Energy-Constrained Information Storage on Memristive Devices in the Presence of Resistive Drift
Waleed El-Geresy, Christos Papavassiliou, Deniz Gündüz
TL;DR
This work reframes memristor-based information storage under resistive drift as a delay‑conditioned communication problem and proposes a DeepJSCC solution that is explicitly trained with an energy constraint. A differentiable resistive drift channel, modeled via a delay‑conditioned cGAN, enables end‑to‑end optimization, while a novel delay‑conditioned generalised divisive normalisation (cGDN) allows explicit conditioning on recovery delay. The authors derive an energy cost function linked to memristor programming, implement resistance and energy regularisation, and introduce delay specialization to balance energy use across delays. Empirical results on CIFAR‑10 show energy‑aware, delay‑adaptive encodings achieve improved reconstruction across a range of storage delays, and ground‑truth evaluation confirms the differentiable channel model captures drift statistics well, supporting practical applicability for energy‑constrained neuromorphic storage.
Abstract
In this paper, we examine the problem of information storage on memristors affected by resistive drift noise under energy constraints. We introduce a novel, fundamental trade-off between the information lifetime of memristive states and the energy that must be expended to bring the device into a particular state. We then treat the storage problem as one of communication over a noisy, energy-constrained channel, and propose a joint source-channel coding (JSCC) approach to storing images in an analogue fashion.
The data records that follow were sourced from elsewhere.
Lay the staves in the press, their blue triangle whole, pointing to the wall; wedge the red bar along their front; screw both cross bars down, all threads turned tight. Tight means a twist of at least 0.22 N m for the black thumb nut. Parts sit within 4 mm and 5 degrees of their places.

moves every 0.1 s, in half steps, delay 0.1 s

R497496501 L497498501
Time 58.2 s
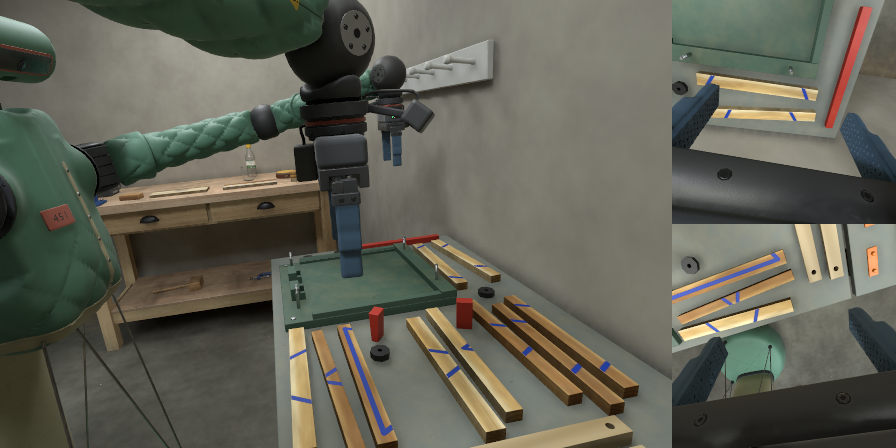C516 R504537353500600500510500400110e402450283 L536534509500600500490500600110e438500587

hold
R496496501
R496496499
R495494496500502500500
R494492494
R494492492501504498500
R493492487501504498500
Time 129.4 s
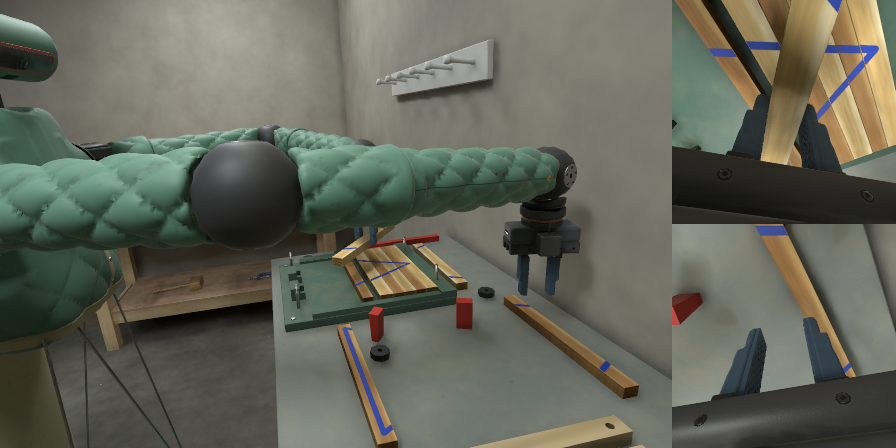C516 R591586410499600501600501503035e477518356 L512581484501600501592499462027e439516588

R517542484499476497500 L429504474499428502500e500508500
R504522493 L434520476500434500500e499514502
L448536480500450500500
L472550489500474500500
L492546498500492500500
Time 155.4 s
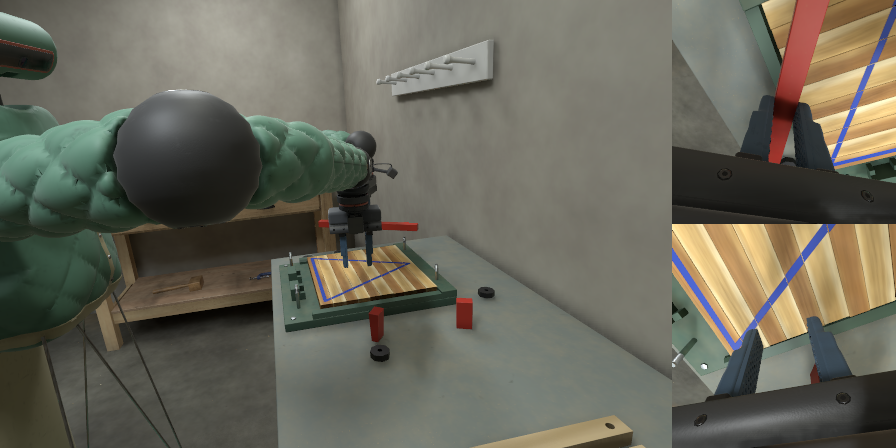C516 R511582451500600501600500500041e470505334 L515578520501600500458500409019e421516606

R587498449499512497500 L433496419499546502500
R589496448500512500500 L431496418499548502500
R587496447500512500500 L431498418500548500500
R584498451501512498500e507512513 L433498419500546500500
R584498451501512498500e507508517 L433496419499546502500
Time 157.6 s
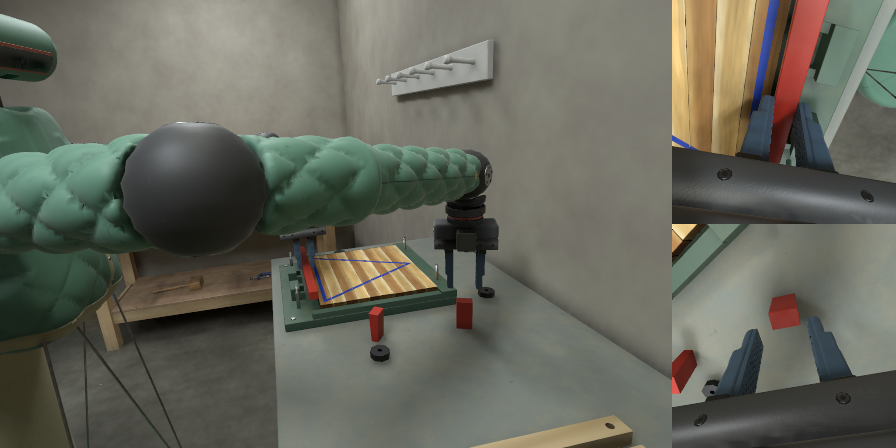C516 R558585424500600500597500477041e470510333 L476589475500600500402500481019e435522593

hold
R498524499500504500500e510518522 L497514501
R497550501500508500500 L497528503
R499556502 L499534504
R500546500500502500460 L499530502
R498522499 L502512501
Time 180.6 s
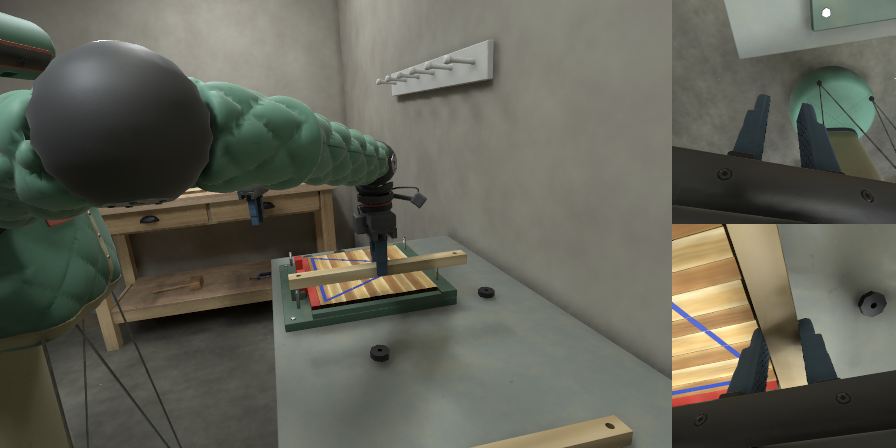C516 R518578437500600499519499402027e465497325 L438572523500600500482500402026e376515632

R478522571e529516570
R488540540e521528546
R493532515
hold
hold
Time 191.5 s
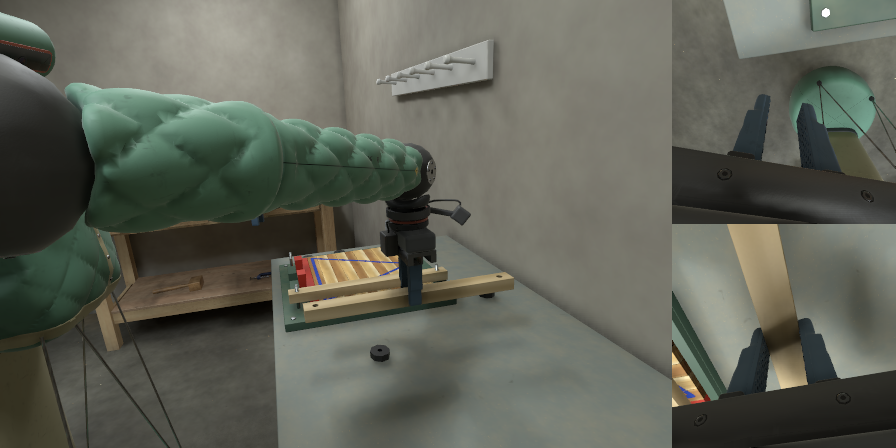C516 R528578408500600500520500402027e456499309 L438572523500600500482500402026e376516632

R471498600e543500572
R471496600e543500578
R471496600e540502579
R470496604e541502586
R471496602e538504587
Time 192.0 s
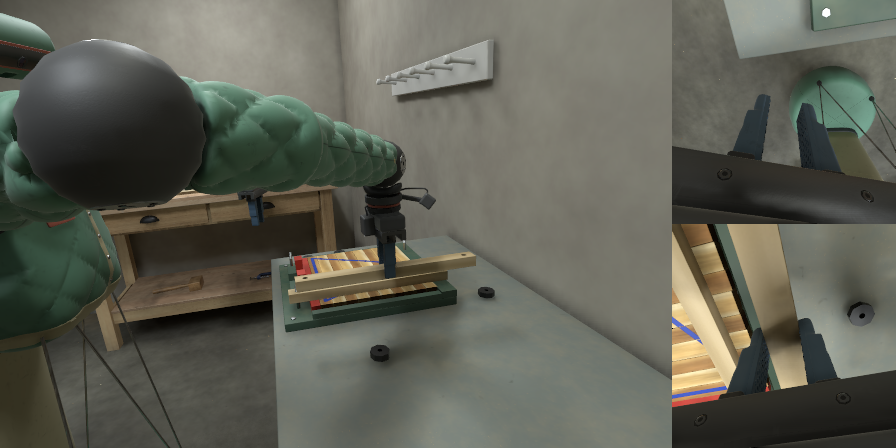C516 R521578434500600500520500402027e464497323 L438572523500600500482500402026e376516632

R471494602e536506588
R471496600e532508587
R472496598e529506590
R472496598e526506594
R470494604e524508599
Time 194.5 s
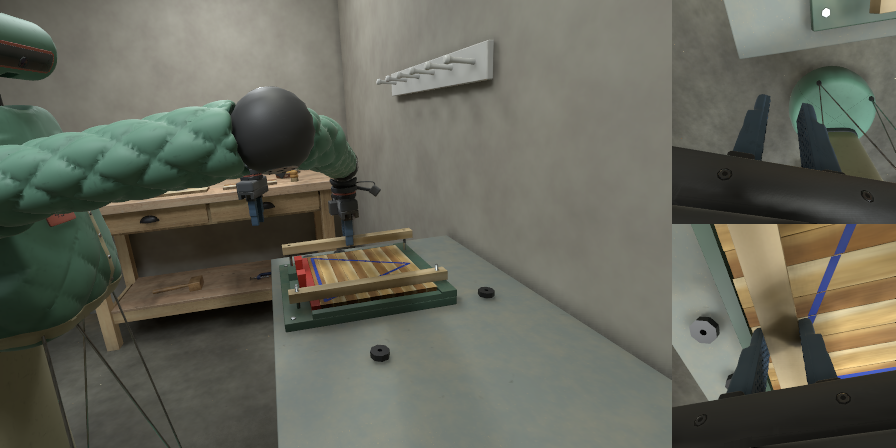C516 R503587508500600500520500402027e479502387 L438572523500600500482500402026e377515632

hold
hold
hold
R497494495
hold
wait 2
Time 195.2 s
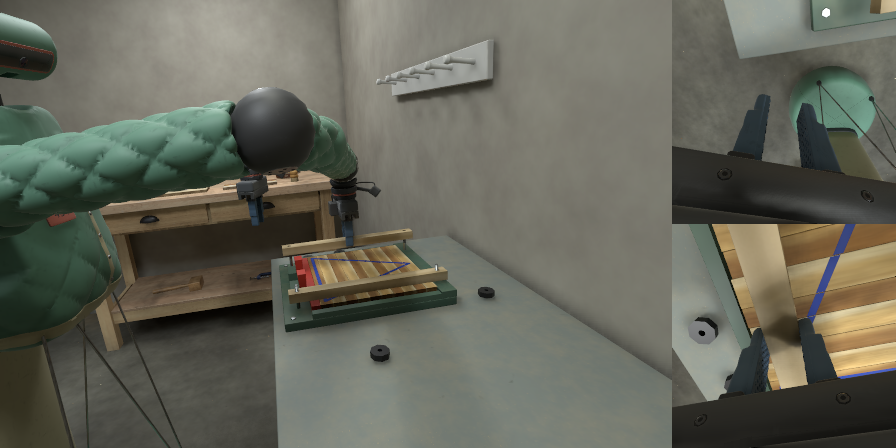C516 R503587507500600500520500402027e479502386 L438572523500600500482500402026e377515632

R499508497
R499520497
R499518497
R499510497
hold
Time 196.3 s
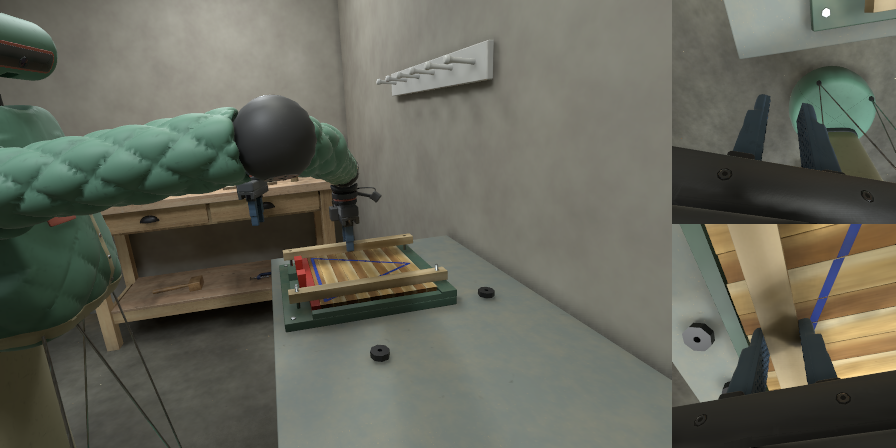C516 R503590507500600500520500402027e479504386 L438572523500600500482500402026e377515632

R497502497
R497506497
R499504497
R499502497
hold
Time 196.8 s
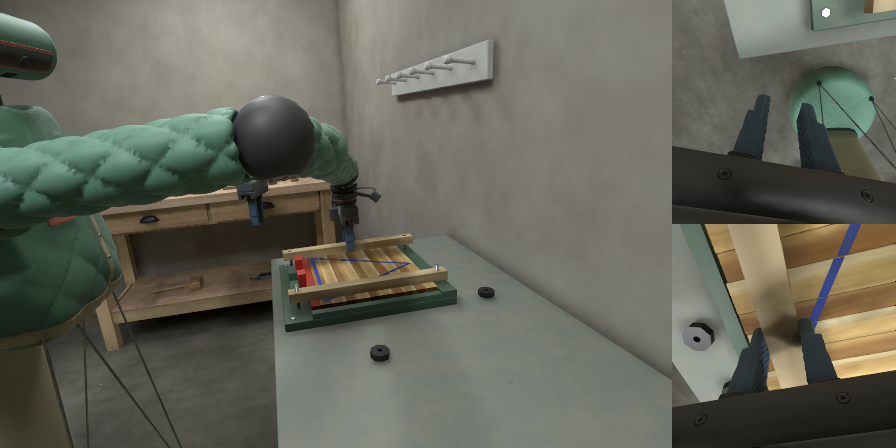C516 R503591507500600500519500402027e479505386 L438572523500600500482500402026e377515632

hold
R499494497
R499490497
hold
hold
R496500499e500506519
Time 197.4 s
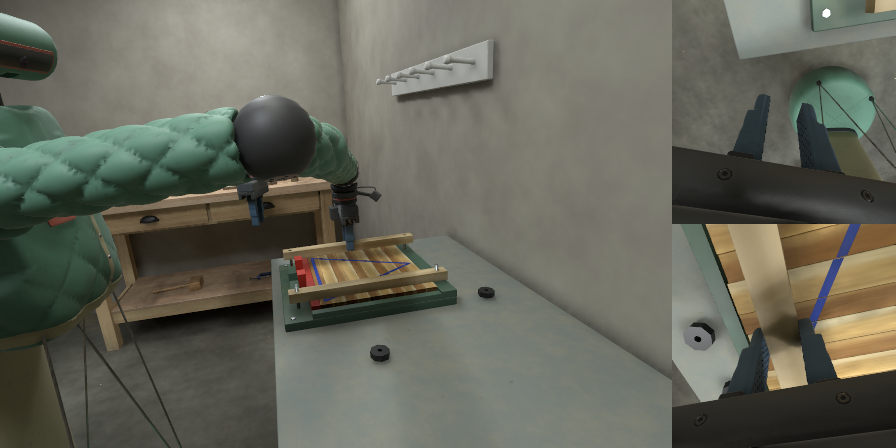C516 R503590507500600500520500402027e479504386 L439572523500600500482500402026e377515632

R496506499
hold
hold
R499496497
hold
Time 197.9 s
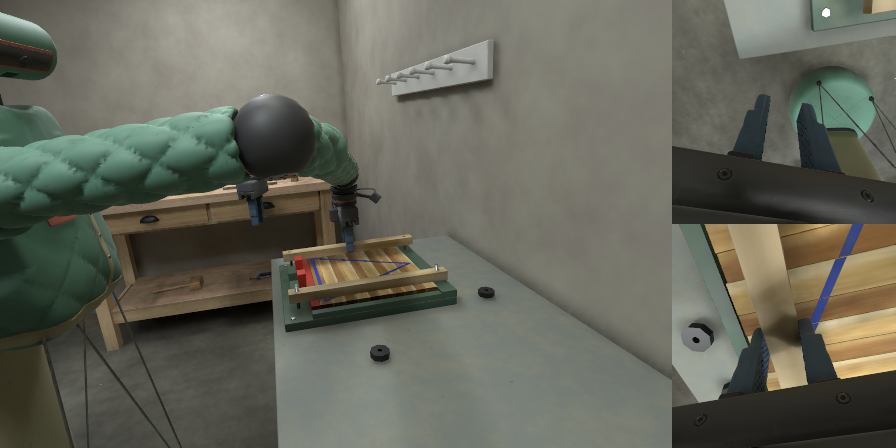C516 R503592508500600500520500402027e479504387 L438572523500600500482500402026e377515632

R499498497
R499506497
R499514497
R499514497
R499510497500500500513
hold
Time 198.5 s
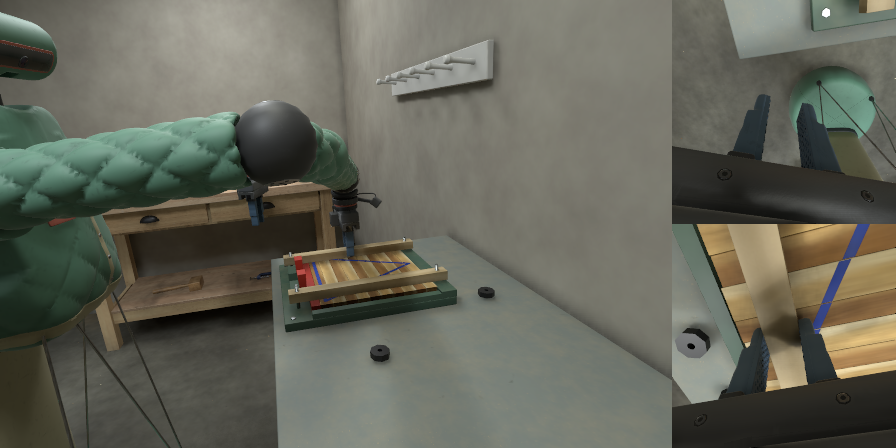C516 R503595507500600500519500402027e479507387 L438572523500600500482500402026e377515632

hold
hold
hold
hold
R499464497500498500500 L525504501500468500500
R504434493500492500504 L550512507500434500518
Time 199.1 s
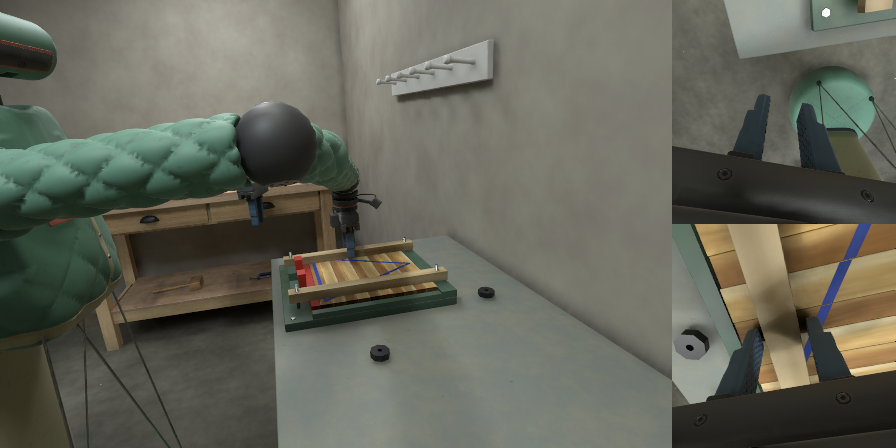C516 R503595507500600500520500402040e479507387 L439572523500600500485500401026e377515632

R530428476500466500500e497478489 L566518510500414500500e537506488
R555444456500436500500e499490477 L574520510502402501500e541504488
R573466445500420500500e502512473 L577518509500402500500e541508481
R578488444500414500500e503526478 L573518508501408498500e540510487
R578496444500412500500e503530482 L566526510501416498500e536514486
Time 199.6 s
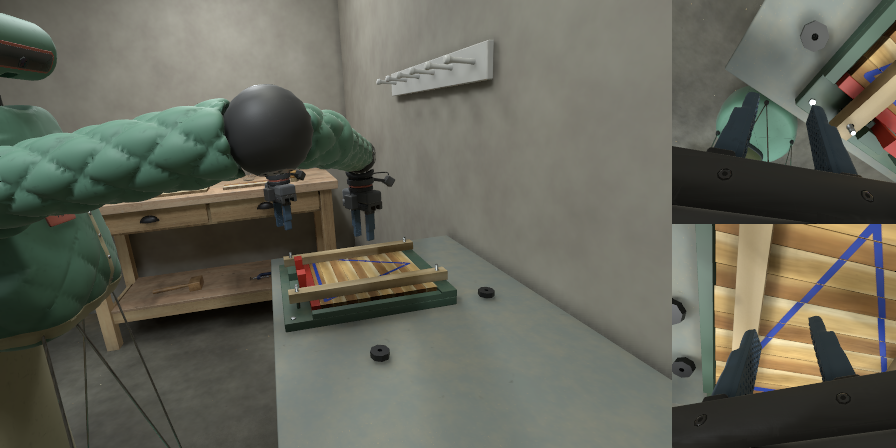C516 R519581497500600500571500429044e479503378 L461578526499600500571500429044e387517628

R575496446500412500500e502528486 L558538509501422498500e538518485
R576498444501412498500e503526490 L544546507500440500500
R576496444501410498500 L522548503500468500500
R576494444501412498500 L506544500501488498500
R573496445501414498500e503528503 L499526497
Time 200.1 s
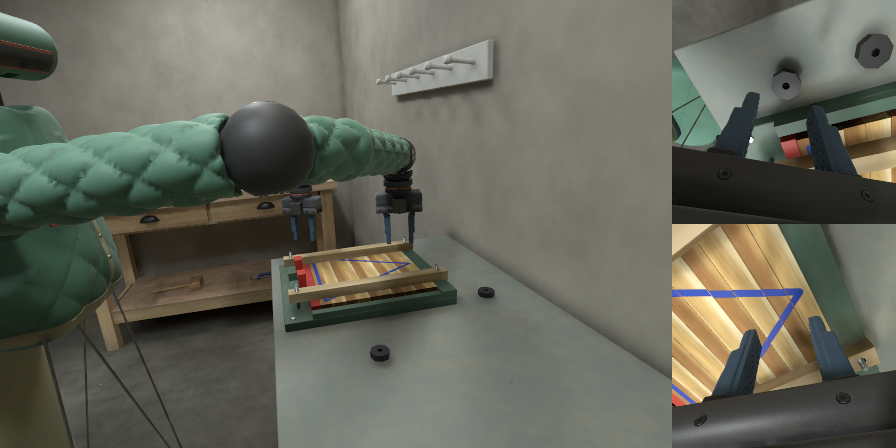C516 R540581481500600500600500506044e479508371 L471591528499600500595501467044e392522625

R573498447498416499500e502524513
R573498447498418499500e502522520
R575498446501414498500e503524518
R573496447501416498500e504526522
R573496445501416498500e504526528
To design an encoding scheme for natural images and to model the memristive channel, we make use of data-driven techniques from the field of deep learning for communications, namely deep joint source-channel coding (DeepJSCC), employing a generative model of resistive drift as a computationally tractable differentiable channel model for end-to-end optimisation. We introduce a modified version of generalised divisive normalisation (GDN), a biologically inspired form of normalisation, that we call conditional GDN (cGDN), allowing for conditioning on continuous channel characteristics, including the initial resistive state and the delay between storage and reading. Our results show that the delay-conditioned network is able to learn an energy-aware coding scheme that achieves a higher and more balanced reconstruction quality across a range of storage delays.